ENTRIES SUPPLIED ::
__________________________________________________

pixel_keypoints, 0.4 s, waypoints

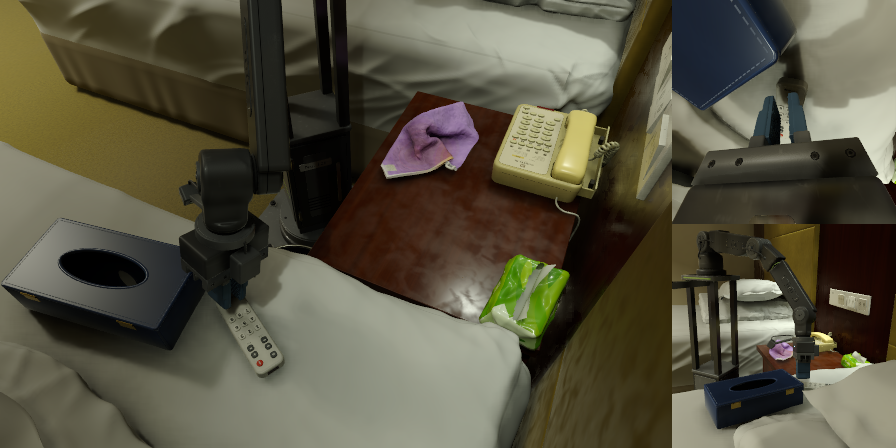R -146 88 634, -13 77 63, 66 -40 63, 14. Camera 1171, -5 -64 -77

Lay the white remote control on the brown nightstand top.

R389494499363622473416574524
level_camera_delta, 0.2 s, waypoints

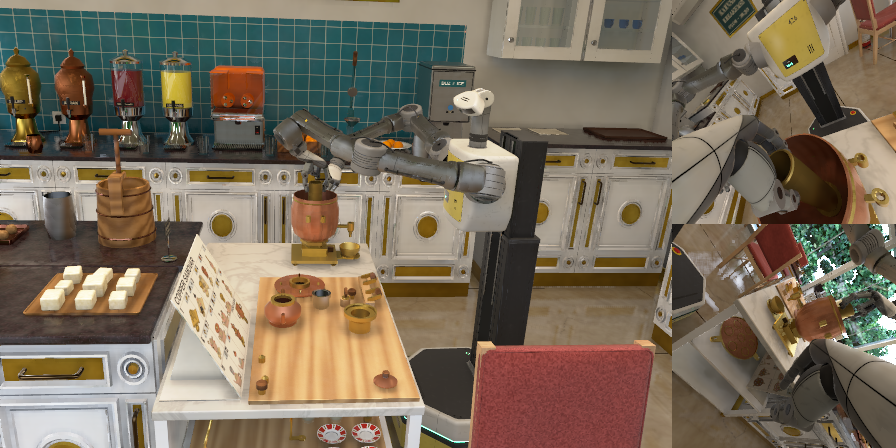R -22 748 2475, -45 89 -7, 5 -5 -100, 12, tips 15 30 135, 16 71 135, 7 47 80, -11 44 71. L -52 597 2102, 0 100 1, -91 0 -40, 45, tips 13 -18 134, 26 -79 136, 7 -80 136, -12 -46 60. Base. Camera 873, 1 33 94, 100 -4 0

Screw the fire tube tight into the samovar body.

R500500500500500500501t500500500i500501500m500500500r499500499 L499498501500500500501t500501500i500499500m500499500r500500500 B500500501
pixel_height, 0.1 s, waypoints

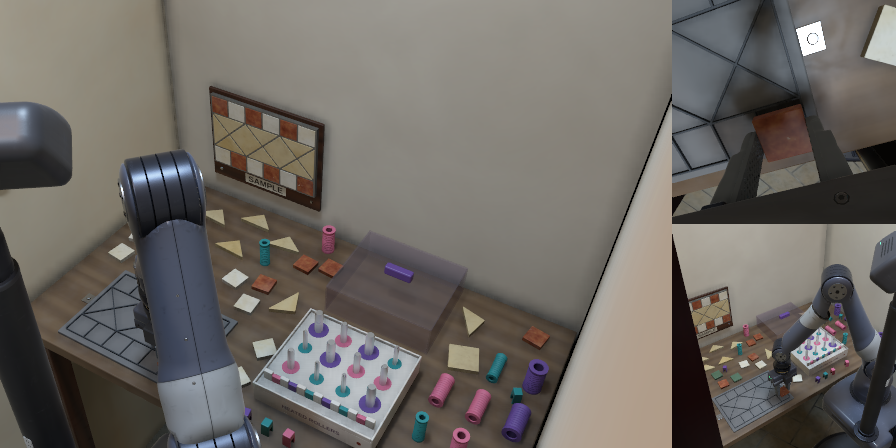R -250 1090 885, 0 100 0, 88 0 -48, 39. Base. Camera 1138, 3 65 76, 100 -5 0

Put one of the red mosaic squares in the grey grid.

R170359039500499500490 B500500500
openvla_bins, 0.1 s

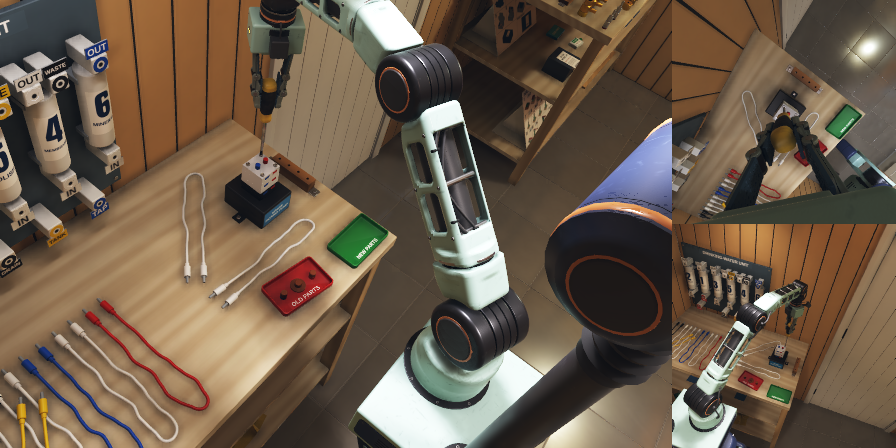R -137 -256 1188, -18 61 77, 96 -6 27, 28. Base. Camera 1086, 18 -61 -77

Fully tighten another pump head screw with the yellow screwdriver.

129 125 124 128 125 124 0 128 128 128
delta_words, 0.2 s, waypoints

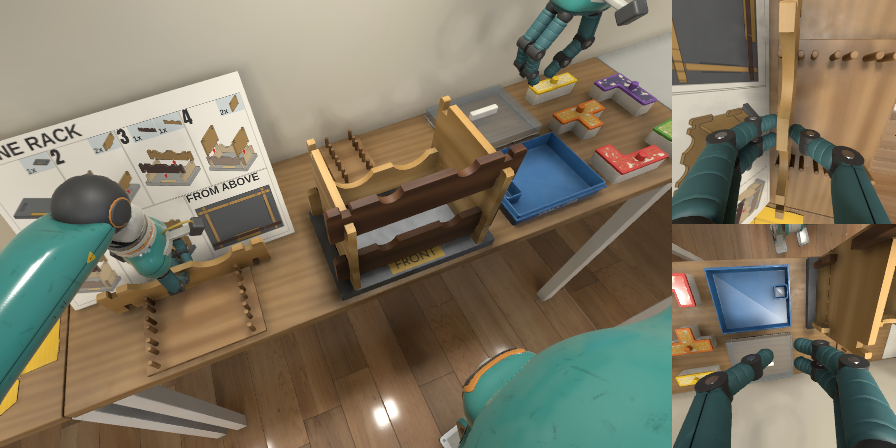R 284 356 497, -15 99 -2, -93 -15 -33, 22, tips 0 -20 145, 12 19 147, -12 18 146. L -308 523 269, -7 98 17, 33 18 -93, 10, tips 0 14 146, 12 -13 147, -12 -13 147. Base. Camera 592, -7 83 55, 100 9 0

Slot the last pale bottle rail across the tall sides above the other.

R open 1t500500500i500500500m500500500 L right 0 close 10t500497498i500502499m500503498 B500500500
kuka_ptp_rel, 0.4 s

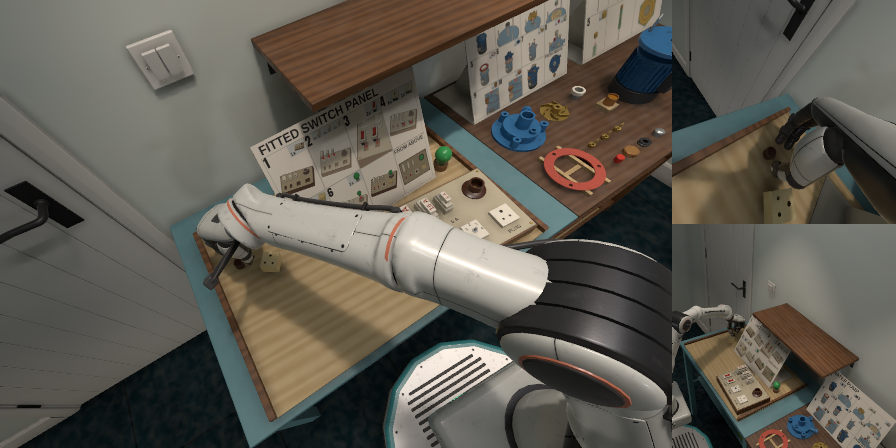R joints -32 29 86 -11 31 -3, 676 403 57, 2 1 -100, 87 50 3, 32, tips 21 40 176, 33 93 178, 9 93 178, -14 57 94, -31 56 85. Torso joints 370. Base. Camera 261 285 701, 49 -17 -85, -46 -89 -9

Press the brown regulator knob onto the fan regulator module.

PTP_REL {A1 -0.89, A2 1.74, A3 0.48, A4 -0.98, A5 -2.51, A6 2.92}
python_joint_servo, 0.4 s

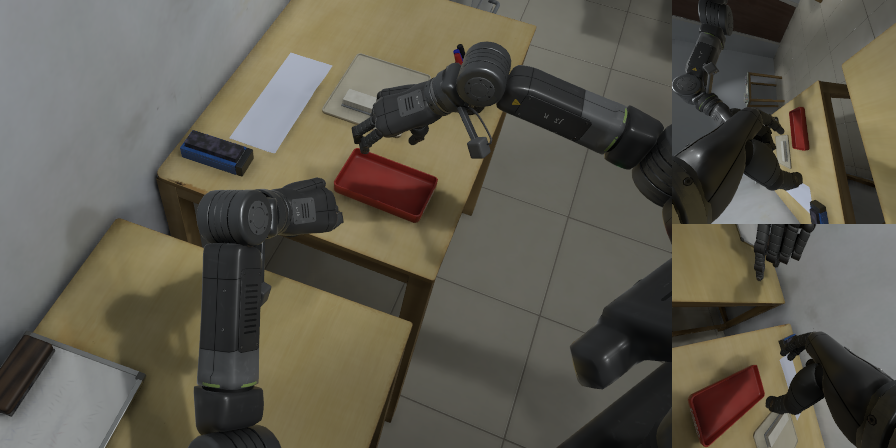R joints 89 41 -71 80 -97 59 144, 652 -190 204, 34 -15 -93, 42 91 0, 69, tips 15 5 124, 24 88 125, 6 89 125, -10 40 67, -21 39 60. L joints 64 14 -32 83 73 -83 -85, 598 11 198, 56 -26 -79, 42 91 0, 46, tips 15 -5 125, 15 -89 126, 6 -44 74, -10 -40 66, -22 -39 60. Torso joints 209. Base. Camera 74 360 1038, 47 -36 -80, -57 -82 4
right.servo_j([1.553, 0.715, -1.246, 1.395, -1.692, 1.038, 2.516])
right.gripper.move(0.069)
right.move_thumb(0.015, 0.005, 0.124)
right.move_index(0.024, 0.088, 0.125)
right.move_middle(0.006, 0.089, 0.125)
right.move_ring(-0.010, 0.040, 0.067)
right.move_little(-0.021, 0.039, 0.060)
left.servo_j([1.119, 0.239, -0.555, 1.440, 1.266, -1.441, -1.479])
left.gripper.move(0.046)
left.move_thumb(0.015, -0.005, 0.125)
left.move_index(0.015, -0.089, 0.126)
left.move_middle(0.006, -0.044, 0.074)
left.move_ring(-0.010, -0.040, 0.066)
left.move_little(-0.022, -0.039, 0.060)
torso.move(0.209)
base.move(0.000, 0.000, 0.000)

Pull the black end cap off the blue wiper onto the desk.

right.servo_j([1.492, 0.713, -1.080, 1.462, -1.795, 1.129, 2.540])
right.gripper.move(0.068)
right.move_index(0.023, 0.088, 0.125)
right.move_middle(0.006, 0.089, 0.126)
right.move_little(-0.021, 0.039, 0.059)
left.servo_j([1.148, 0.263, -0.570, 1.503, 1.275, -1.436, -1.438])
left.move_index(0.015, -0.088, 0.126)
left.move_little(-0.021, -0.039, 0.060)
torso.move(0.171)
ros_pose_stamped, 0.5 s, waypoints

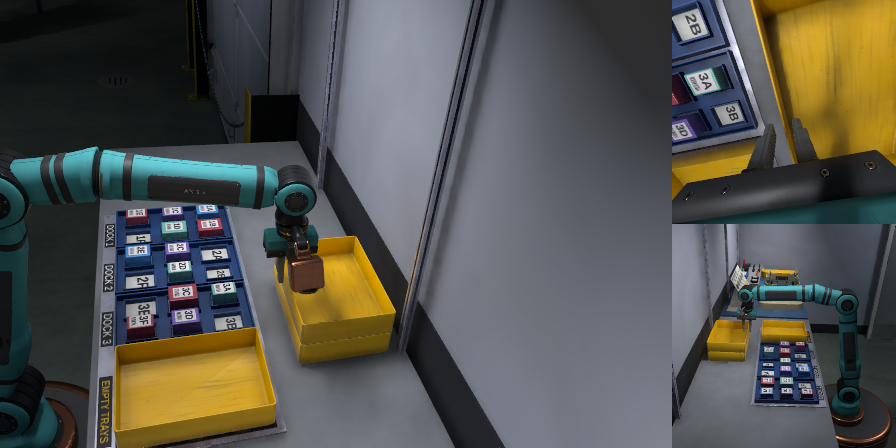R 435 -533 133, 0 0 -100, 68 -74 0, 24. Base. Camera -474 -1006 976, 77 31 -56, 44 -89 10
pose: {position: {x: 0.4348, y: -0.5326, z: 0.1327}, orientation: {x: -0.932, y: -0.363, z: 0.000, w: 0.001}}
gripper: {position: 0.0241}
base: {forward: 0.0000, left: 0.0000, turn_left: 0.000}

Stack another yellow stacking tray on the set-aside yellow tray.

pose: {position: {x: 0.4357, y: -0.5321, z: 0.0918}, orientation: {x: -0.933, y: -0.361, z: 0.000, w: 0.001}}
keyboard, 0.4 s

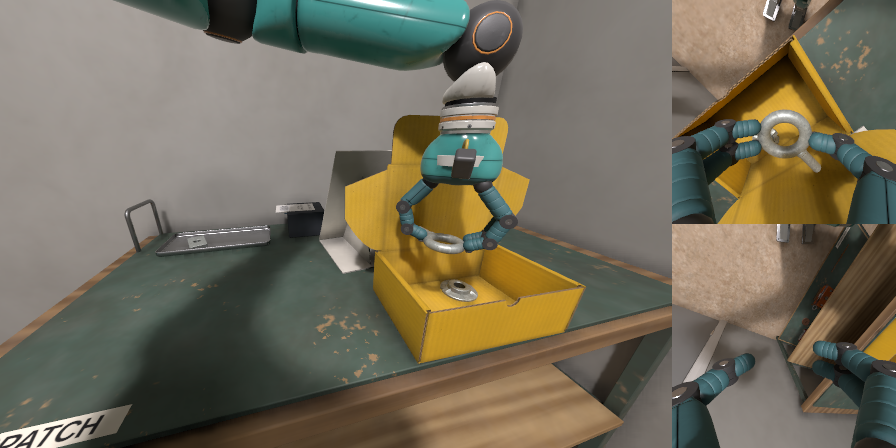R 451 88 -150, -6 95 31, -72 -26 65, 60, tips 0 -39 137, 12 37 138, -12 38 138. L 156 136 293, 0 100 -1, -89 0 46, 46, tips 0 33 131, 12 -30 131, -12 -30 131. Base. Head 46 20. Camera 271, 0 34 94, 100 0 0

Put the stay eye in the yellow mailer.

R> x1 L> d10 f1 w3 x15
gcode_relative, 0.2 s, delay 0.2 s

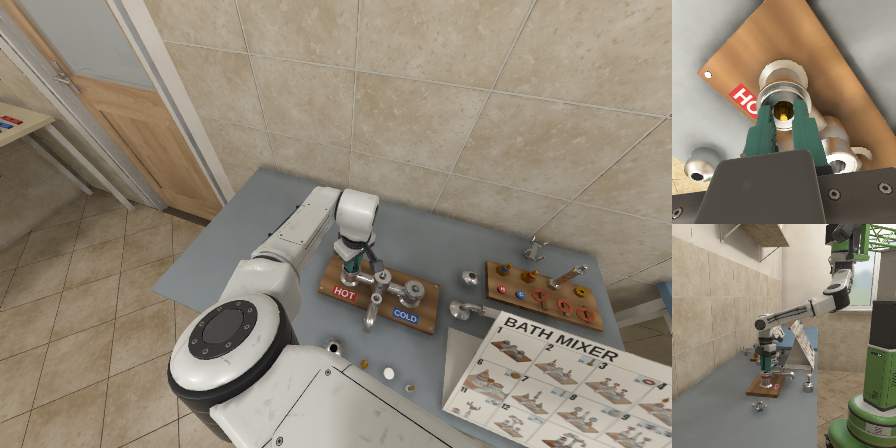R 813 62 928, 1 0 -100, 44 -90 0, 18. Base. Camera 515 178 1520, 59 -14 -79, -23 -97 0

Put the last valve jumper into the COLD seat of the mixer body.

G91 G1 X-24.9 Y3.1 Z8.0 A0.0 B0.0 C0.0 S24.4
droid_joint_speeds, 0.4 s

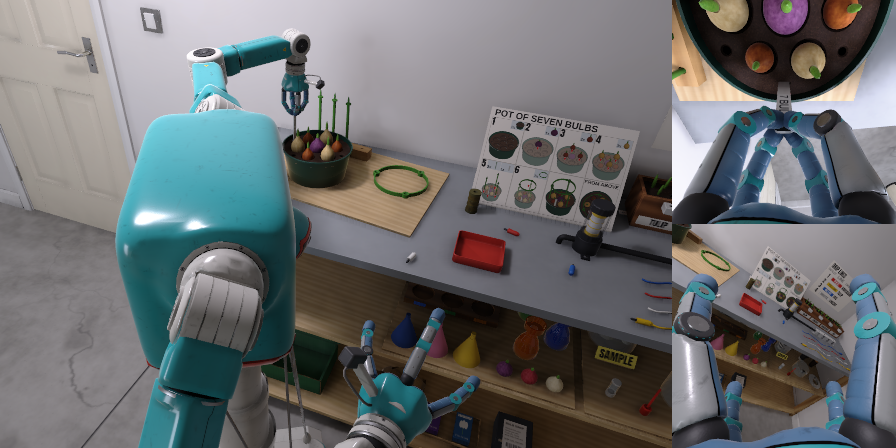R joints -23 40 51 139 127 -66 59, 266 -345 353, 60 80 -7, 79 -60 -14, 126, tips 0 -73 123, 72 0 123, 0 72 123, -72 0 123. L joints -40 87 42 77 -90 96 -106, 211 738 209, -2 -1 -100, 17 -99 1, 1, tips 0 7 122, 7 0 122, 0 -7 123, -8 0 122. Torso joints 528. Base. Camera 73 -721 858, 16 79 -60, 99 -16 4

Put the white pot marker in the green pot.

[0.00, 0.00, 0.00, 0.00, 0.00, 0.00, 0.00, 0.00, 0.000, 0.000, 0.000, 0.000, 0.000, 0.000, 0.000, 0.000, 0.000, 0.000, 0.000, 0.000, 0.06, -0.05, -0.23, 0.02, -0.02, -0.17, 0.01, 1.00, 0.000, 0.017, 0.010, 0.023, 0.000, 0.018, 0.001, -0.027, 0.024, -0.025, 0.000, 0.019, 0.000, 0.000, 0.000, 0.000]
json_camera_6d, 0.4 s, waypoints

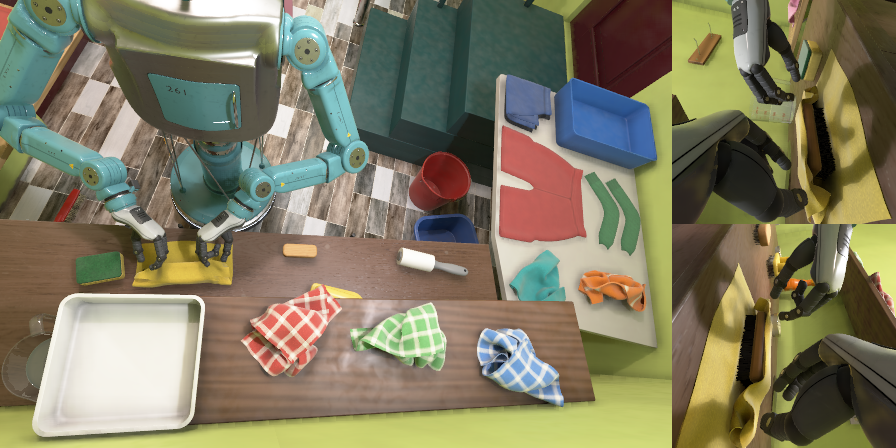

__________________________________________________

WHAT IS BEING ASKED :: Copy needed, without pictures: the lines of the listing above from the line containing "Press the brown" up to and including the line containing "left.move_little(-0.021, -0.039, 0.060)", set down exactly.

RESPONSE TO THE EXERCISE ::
Press the brown regulator knob onto the fan regulator module.

PTP_REL {A1 -0.89, A2 1.74, A3 0.48, A4 -0.98, A5 -2.51, A6 2.92}
python_joint_servo, 0.4 s

R joints 89 41 -71 80 -97 59 144, 652 -190 204, 34 -15 -93, 42 91 0, 69, tips 15 5 124, 24 88 125, 6 89 125, -10 40 67, -21 39 60. L joints 64 14 -32 83 73 -83 -85, 598 11 198, 56 -26 -79, 42 91 0, 46, tips 15 -5 125, 15 -89 126, 6 -44 74, -10 -40 66, -22 -39 60. Torso joints 209. Base. Camera 74 360 1038, 47 -36 -80, -57 -82 4
right.servo_j([1.553, 0.715, -1.246, 1.395, -1.692, 1.038, 2.516])
right.gripper.move(0.069)
right.move_thumb(0.015, 0.005, 0.124)
right.move_index(0.024, 0.088, 0.125)
right.move_middle(0.006, 0.089, 0.125)
right.move_ring(-0.010, 0.040, 0.067)
right.move_little(-0.021, 0.039, 0.060)
left.servo_j([1.119, 0.239, -0.555, 1.440, 1.266, -1.441, -1.479])
left.gripper.move(0.046)
left.move_thumb(0.015, -0.005, 0.125)
left.move_index(0.015, -0.089, 0.126)
left.move_middle(0.006, -0.044, 0.074)
left.move_ring(-0.010, -0.040, 0.066)
left.move_little(-0.022, -0.039, 0.060)
torso.move(0.209)
base.move(0.000, 0.000, 0.000)

Pull the black end cap off the blue wiper onto the desk.

right.servo_j([1.492, 0.713, -1.080, 1.462, -1.795, 1.129, 2.540])
right.gripper.move(0.068)
right.move_index(0.023, 0.088, 0.125)
right.move_middle(0.006, 0.089, 0.126)
right.move_little(-0.021, 0.039, 0.059)
left.servo_j([1.148, 0.263, -0.570, 1.503, 1.275, -1.436, -1.438])
left.move_index(0.015, -0.088, 0.126)
left.move_little(-0.021, -0.039, 0.060)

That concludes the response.